Но все сразу же и не заладилось. Облепиться контактами на присосках они еще согласились, но на аспирантское «ну, давайте» записные любовники ничего из себя выдавить не смогли.
Стало ясно, что просто так вот, бесстыдно и на виду, заниматься этим они не могут. Даже в качестве лаборантов и даже ради науки. Тем более что никто и не помнил, чтобы в прошлую ночь кто-нибудь этим занимался.
Головин задумался.
– Без напитков никак? – поинтересовался он через какое-то время.
Предложение не понравилось. Но закрепить Паганелеву сдачу позиций было вопросом жизни. Мысли о понедельнике начали отходить на второй план.
Аспирант тут же сбегал.
Важность момента интриговала, а потому дегустировали долго и со значением. Выглядело мероприятие иррационально – атмосфера эксперимента сказывалась. Андрей, заметно взбодрившись, поднимал тосты за науку. Головин же проявлял нетерпение – алкоголь убывал, а дело не двигалось. Объекты опыта смотрели на перспективу все с большим желанием закосить.
Полет мысли откладывался. Надо было что-то предпринимать, и Головин понял, что.
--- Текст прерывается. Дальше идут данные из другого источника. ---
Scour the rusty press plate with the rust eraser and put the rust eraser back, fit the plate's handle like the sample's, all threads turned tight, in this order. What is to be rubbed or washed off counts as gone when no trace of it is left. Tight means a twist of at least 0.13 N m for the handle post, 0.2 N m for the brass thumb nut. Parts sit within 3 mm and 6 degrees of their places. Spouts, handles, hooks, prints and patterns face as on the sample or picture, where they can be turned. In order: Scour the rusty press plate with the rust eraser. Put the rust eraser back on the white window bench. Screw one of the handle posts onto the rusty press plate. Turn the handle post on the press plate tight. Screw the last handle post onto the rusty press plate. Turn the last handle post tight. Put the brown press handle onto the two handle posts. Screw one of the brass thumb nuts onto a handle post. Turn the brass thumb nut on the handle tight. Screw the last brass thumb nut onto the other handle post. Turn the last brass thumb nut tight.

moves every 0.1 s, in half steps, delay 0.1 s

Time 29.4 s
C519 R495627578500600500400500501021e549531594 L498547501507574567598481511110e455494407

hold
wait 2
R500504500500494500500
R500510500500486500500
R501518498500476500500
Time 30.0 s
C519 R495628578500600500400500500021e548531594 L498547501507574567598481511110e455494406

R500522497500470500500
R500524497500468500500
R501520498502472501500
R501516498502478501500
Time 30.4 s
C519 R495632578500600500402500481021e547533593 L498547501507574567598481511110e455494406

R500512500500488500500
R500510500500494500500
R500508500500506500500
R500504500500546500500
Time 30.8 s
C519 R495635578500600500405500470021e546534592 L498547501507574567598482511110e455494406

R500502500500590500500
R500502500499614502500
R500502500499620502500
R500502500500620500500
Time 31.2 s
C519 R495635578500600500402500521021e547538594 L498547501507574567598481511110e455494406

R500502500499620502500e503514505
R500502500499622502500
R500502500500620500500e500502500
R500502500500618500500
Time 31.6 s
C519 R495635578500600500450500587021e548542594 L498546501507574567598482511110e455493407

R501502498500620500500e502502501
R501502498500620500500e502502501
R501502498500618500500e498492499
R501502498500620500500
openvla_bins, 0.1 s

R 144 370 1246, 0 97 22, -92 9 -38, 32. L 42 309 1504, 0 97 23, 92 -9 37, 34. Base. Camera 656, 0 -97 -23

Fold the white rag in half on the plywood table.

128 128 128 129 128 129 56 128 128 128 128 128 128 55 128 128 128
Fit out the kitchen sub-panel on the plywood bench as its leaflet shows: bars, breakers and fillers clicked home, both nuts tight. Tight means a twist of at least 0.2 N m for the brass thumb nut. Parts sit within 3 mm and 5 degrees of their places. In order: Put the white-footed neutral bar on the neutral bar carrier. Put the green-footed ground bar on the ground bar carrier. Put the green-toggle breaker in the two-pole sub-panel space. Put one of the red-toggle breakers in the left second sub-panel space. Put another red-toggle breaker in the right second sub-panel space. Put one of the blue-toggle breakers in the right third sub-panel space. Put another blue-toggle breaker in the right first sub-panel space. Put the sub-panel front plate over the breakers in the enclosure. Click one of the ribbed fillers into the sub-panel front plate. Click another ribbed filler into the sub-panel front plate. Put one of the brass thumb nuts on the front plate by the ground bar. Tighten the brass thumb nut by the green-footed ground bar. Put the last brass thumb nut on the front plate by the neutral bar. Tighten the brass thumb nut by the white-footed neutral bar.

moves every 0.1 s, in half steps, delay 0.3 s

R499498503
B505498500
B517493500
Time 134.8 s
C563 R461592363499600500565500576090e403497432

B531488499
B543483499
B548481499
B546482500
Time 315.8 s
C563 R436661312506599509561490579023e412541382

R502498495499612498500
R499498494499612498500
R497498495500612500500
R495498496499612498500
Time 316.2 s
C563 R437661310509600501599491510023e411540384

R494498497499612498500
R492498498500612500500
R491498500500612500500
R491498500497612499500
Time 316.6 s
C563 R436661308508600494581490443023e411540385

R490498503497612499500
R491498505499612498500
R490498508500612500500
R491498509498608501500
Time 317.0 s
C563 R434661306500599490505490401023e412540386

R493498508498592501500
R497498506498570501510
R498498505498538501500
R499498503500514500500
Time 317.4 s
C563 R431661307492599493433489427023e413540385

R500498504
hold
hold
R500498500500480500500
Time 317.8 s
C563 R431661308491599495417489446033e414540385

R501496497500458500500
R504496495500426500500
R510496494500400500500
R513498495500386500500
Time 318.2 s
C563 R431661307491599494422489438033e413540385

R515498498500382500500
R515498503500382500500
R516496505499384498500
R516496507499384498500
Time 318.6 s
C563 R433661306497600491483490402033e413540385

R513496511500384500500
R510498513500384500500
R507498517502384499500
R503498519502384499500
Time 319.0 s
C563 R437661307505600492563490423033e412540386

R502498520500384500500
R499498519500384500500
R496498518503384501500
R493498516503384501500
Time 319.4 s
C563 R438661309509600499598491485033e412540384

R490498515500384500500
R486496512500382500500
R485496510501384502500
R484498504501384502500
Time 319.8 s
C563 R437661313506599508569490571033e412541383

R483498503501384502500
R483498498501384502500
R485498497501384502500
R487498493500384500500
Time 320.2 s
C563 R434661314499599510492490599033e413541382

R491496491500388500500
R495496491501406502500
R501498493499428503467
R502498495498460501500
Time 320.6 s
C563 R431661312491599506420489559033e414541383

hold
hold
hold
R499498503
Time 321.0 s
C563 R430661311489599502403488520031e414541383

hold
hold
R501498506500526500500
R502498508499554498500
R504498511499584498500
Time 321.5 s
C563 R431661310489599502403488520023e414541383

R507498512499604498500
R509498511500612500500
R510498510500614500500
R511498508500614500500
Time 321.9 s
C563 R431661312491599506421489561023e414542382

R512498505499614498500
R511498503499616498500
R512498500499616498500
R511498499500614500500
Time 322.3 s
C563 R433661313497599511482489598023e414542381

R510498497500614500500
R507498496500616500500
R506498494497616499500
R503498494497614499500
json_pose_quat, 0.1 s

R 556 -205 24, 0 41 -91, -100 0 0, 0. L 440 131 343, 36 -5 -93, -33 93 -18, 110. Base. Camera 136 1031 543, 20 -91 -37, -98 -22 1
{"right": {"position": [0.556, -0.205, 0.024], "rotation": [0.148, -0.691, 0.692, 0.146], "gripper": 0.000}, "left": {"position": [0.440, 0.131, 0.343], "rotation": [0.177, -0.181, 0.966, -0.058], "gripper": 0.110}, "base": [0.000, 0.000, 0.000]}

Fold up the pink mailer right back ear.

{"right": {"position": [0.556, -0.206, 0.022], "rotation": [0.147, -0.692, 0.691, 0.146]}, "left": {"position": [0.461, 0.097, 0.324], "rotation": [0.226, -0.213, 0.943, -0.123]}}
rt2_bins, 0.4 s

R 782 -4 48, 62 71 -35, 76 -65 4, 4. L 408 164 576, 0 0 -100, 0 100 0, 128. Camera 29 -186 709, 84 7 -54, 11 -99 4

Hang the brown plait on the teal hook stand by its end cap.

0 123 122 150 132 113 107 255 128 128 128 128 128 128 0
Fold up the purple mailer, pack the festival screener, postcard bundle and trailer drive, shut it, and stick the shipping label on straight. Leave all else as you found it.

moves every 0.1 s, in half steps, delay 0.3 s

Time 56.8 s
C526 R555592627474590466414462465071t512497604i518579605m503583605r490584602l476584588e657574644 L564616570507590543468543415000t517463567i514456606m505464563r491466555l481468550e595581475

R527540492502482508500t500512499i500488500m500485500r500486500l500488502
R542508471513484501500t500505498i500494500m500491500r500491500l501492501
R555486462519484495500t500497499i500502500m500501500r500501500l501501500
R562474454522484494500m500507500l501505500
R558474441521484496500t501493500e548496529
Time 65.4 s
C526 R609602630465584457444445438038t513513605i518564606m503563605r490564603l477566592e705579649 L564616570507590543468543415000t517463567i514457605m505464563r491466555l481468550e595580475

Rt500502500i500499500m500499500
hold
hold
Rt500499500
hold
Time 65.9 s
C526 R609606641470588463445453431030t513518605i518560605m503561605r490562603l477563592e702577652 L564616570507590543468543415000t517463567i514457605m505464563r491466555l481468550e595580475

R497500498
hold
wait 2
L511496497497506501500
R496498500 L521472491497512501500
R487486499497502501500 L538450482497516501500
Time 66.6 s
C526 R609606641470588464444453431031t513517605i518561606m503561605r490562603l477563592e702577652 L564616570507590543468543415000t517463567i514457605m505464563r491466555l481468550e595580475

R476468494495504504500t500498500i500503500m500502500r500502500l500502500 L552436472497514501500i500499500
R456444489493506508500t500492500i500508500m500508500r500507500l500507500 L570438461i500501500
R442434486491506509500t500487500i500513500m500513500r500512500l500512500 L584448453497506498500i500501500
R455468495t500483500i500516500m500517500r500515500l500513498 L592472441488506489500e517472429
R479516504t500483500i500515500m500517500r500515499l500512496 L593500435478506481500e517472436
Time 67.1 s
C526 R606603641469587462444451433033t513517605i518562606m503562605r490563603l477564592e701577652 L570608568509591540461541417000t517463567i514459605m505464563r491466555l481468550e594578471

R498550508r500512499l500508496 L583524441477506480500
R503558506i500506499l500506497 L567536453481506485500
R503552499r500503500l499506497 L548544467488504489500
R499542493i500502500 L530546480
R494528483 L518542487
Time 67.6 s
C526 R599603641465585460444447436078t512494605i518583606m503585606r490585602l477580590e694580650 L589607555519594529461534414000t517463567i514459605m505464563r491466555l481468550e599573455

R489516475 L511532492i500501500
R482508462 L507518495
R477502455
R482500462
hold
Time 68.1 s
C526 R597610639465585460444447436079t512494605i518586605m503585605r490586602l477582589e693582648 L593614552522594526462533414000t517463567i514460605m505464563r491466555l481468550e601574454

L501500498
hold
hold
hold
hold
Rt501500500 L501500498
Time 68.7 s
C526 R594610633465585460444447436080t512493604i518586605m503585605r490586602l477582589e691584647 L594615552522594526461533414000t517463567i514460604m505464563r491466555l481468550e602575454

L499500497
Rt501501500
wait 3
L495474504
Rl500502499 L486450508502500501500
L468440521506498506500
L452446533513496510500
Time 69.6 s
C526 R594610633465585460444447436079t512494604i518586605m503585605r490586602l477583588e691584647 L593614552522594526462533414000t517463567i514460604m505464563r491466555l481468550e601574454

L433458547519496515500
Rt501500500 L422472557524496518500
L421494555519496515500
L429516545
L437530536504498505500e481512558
Заговорил о высотах, которым служит наука, о глубинах, которые ей подвласны, о необходимости подвига… И закончил главным.
– Хорошо, еще один довод. Если сладится, комната ваша, – предложил он.
– А ты? – не поняла Маша.
– А я наездами.
На согласие потребовались секунды.
Никакого соития, собственно, не было. Головину сгодилось и так – главным были не действия, а измерения. Чего именно, знал только он. Смотрел в приборы, снимавшие показания с укрытых под одеялом объектов, увлеченно что-то себе набарматывал, переключал режимы и едва ли не пускал пузыри. Не забывая при этом лихорадочно делать записи.
Никто не заметил, как за окном стемнело.
С этого вечера жизнь изменилась. Комната в считанные дни превратилась в лабораторию, сущность которой выглядела непонятной – теория с практикой в замесе с Фрейдом, Бахусом и аморалкой. Головин появлялся и исчезал. И каждый раз приносил что-нибудь из аппаратуры или компьютерного железа. Человеком он показал себя оборотистым – каким-то образом сумел убедить начальство выдавать ему технику на дом. Что объяснялось на кафедре, было неведомо. Если бы там обнаружился сумасшедший профессор, поддержавший происходящее, Андрей бы не удивился. После случившегося было ясно – тормозов у Паганелей нет.
С некоторых пор появилось догадка, что у затеи есть и финансовая поддержка. Напитки, без которых по-прежнему не обходилось, возросли в количестве и цене.
Происходящее все больше выглядело дурдомом.
Профессор, поддерживавший этот абсурд, действительно был – научный руководитель Головина, доктор наук Дмитрий Данилович Тимченко, нормальный во всех отношениях завлаб и завкафедрой, человек без каких-либо странностей и задвигов. Кроме единственного – умения абстрагировать.